To formalize the selection problem, the city is modeled as a set of grids G and time slots T. Each bus trajectory r_j provides a location per time slot, and each bus i has a binary selection variable s_i (1 if equipped with an edge server). Demand points at time t are denoted P(t). The objective is to choose exactly K buses (budget constraint) that maximize the total number of demand points served across all slots, subject to (i) per‑bus capacity C_bus, (ii) service radius R, and (iii) binary decision variables. This yields an integer quadratic programming formulation, which is NP‑hard.
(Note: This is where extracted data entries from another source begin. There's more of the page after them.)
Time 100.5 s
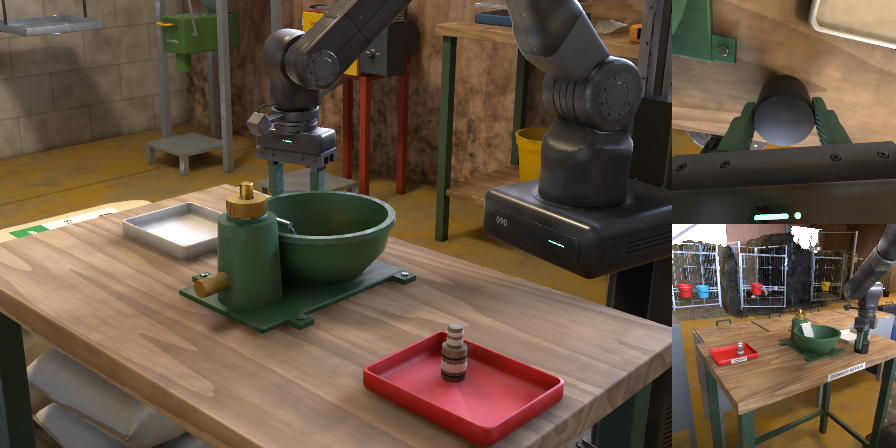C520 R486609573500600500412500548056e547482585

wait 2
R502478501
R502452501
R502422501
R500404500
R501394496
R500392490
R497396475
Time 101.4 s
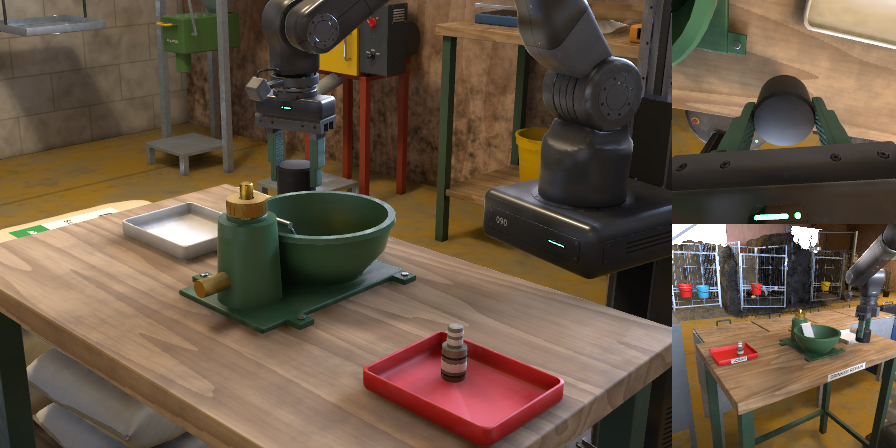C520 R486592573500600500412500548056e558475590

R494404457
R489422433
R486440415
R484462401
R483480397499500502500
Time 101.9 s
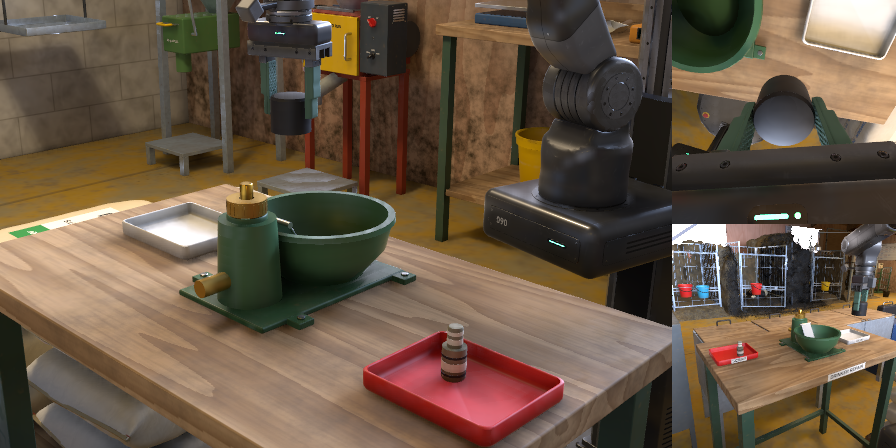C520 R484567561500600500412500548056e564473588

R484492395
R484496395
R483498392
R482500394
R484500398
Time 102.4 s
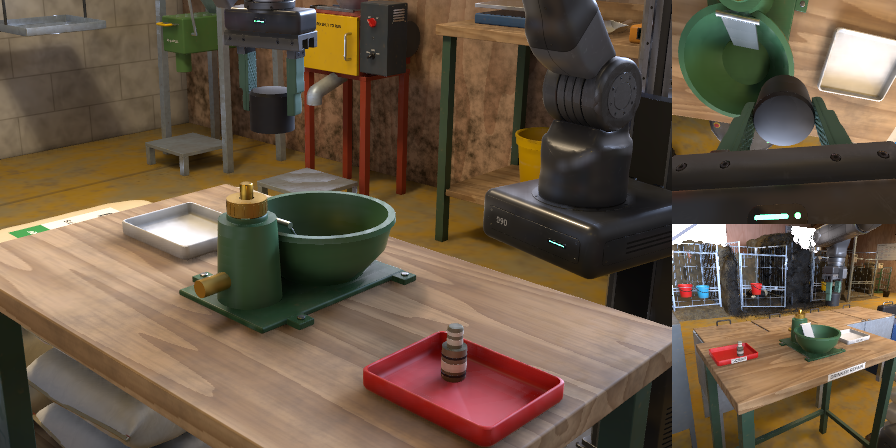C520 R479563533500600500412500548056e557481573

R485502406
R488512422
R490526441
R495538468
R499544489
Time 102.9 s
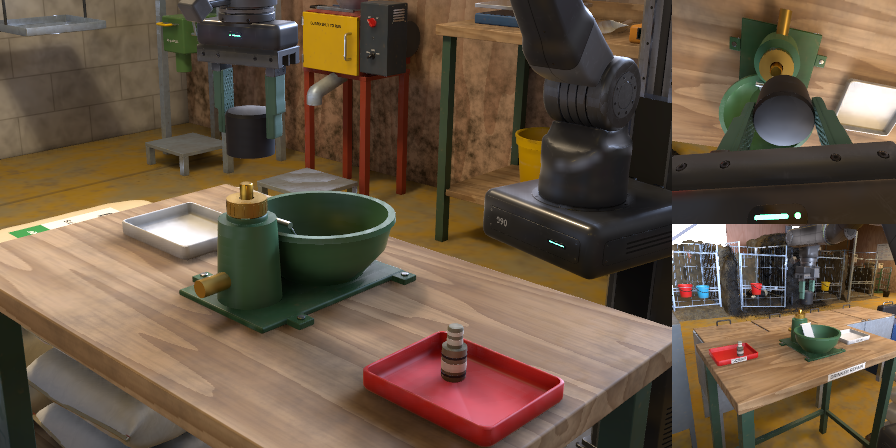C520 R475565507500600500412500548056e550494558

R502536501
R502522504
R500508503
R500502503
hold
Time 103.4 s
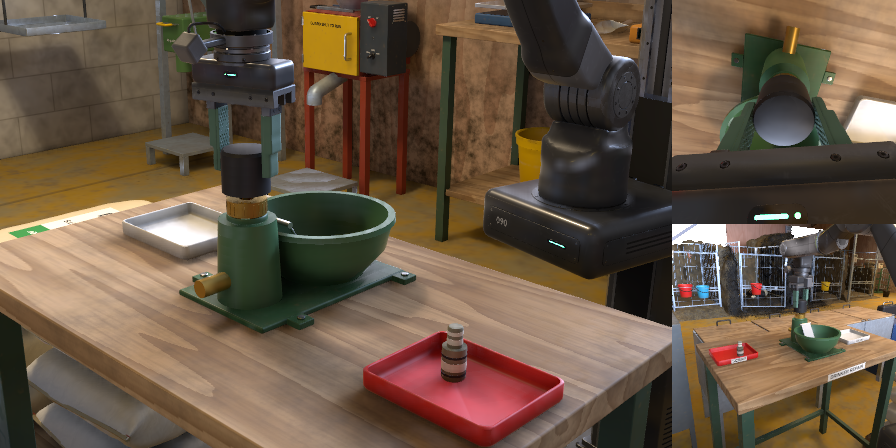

Given the computational difficulty, the authors propose a simple greedy heuristic: for each iteration, compute for every unselected bus the number of demand points it could serve alone (closest‑first assignment until capacity is reached). Select the bus with the highest marginal coverage, remove the covered points from the demand set, and repeat until K buses are chosen or all points are covered. The algorithm runs in O(K · M · T) time and is straightforward to implement.

Simulation results compare the greedy method against a random‑selection baseline (no base stations are assumed to be deployed). As K increases, the greedy algorithm’s coverage grows nearly linearly, outperforming random selection by a large margin. Sensitivity analysis varying C_bus (8, 20, 50) shows that the algorithm adapts well to different capacity constraints, still achieving substantial coverage. The study confirms that bus‑mounted edge servers can meaningfully alleviate the capacity shortfall of fixed RSUs, especially during peak traffic periods.

The paper concludes that bus‑based edge computing is both feasible and beneficial in dense urban environments. It acknowledges limitations such as ignoring power consumption, cooling, handover latency, and the stochastic nature of bus schedules. Future work is suggested in areas like multi‑service resource scheduling, dynamic bus selection driven by real‑time traffic prediction, and integration with existing fixed edge infrastructure. Overall, the work provides a data‑driven validation of mobile edge nodes on public transport and offers a practical heuristic for budget‑constrained deployment.